As a result, many large FS companies are being outmanoeuvred by their smaller, more agile counterparts, as recognised by the World Economic Forum in its June 2015 Future of Financial Services report. This issue may be self-perpetuating for larger organisations as they reason, “it’s too hard and takes far too long to update legacy systems to today’s technology, let’s just leapfrog our own systems” and their legacy systems only decay further.  

Many large FS organisations have small departments that are embracing new approaches and PaaS offerings, but when it comes to dealing with the big monster in the corner of three rooms of legacy IT, it’s a different story. Therefore, although it is encouraging to see a plethora of new offerings that embrace the connected omnichannel smartphone world, financial services organisations are largely only wrapping a core of legacy and outdated technology. Facilitating a fundamental shift in the organisation’s core technology is a much bigger task. 

To meet these challenges, we have seen a new breed of CIOs at IT companies. This is part of a wider cultural shift away from the largest IT organisations attempting to compete with service providers, to one where a focus on core business and IT agility is prized over IT ownership.

It’s easy to fail when it comes to scaling technology, especially if there isn’t a matching cultural shift supporting this growth. If an organisation continues to handle cloud-based IT projects in the same way they would have in a classical hosted services world, they will ultimately fail.

There can also be an incredible amount of friction concerning getting IT projects from concept to reality in large organisations. Changes at the top could help to eradicate by invoking a more bi-modal IT culture and adoption of a devops approach to new projects. Cloud adoption is disruptive, not just in terms of outmanoeuvring the competition, but also internally and requires a big shift in attitude throughout. 

IT infrastructure vendors are in a strong position to help FS firms stay one step ahead. Along with the need to surf the regulatory tidal wave, the need for enterprise contracted flexibility is vital if banks are to embrace new technology for their core systems. Enterprises must be able to tailor their contracted services, but remain enterprise friendly to deliver the same level of functionality and agility as the specialist platforms. Very few providers offer this at the moment.

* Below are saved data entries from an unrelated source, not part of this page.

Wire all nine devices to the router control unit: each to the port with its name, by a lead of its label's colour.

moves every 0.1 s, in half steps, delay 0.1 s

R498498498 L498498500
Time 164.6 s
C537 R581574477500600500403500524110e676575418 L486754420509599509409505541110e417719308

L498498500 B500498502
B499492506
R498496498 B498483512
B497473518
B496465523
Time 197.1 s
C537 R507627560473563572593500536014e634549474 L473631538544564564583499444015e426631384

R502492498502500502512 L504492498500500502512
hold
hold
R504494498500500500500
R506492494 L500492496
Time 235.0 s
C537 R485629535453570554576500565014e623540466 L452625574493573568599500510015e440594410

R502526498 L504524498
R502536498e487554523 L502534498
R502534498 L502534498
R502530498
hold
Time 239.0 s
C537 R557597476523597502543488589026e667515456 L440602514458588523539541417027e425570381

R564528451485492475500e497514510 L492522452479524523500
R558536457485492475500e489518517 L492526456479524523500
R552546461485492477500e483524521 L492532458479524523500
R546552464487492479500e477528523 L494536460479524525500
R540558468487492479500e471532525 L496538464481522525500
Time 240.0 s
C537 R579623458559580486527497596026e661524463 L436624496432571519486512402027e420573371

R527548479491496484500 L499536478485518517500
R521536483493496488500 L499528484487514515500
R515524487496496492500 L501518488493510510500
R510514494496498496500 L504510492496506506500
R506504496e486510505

It could take decades to unwind legacy systems since core systems, which hold all the information on customers and products, are based on very old technology. How do you tackle them in a way that you don’t spin up big projects that take years to implement only to be finished in time to be outdated already? We’re seeing a shift from large organisations having significant investments in infrastructure to using service offerings where it makes sense, so that they can concentrate on their core business.

Does a “one size fits all” service offering work or is it a Hobson’s choice (a “free” choice in which only one option is offered)? The core enterprise market cannot truly be unlocked for widespread adoption of cloud services with inflexibility in the service providers’ cloud platforms and contracting process. The pure cloud play vendors have set the standard for agile orchestration of virtual compute services but if FS organisations are going to see cloud technology deployed for core functionality, and used to tackle the big legacy problems, they must embrace the need for a much wider hybrid IT capability with enterprise contracting flexibility.